Information cascades are fascinating because they don’t necessarily sway individuals into good behavior or bad behavior, they just build on decisions made by a finite few. This is illustrated in how witnessing someone jaywalk can sway a cascade to follow them if a few others are in a rush but can equally enhance caution to stay back and wait if the initial reactions are of disapproval. Even more interesting is that this phenomenon doesn’t only live in the realm of ordinary people putting aside their private opinions for small matters, but applies to experts making major decisions too!

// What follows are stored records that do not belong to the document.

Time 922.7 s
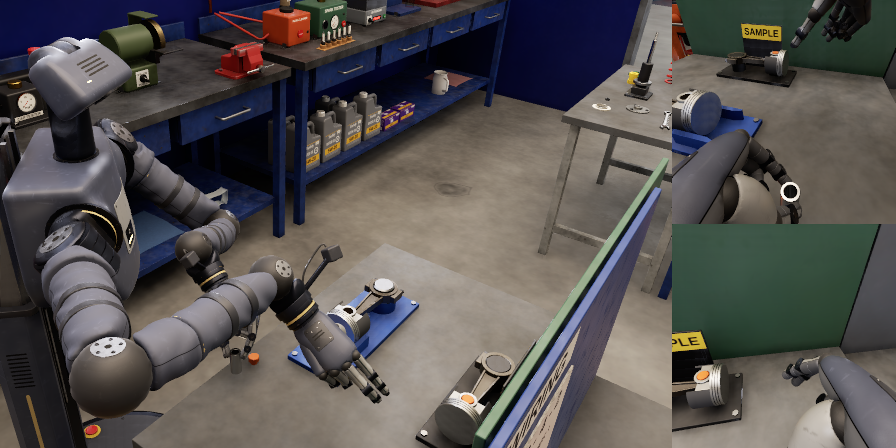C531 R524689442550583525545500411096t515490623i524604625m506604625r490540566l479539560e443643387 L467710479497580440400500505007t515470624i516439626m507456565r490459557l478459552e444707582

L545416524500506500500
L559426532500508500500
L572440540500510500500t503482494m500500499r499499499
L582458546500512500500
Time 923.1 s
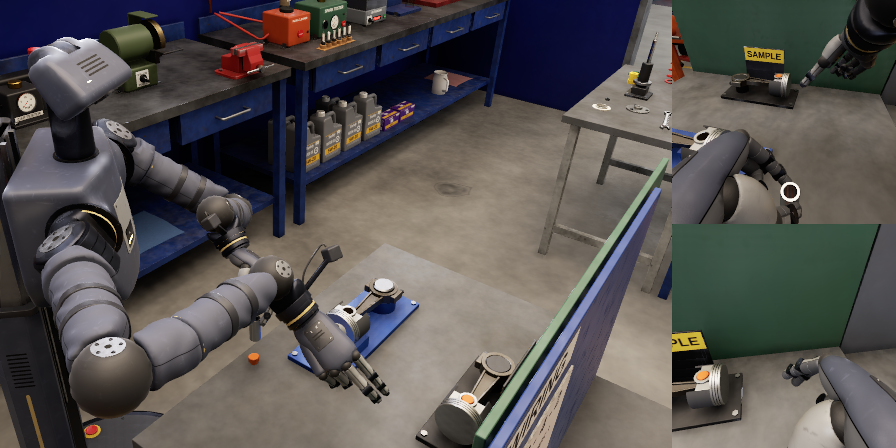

John Tierney discusses a particular example where one confident doctor swayed colleagues across the US to attribute heart disease to a high fat diet. Time and expertise is limited, so even medical experts depend on cues from others to make decisions and guide their own practice. This claim became hard to break from when large organizations like the American Cancer Society and the National Institutes of Health agreed with it. This transformed information cascade to what the article calls a reputation cascade where suggesting that fat doesn’t correlate to heart disease is labeled as controversial and a penalty to your reputation.

But, just as with other information cascades, this belief is relatively fragile. Through the decades, many influential doctors have conducted their own studies which reveal that, without exception, there is no correlation between a high-fat diet and obesity or heart disease. Furthermore, societal encouragement for a low-fat diet could be pushing people to consume more carbs which could be the culprit, but this too could be opening a new information cascade not based on hard evidence. Shifting away from this information cascade is not only hard due to how long it has been marketed as factual, but that there is some intuition (private signals) that low fat should be healthy. Breaking the information cascade and the private signals that individuals hold is a major task that doesn’t happen quickly.

Ultimately, it is understandable to rely on outside expertise and well-developed information cascades to make decisions, but as this shows, when it comes to vital matters such as health, it is important to inspect with “eyes completely open”.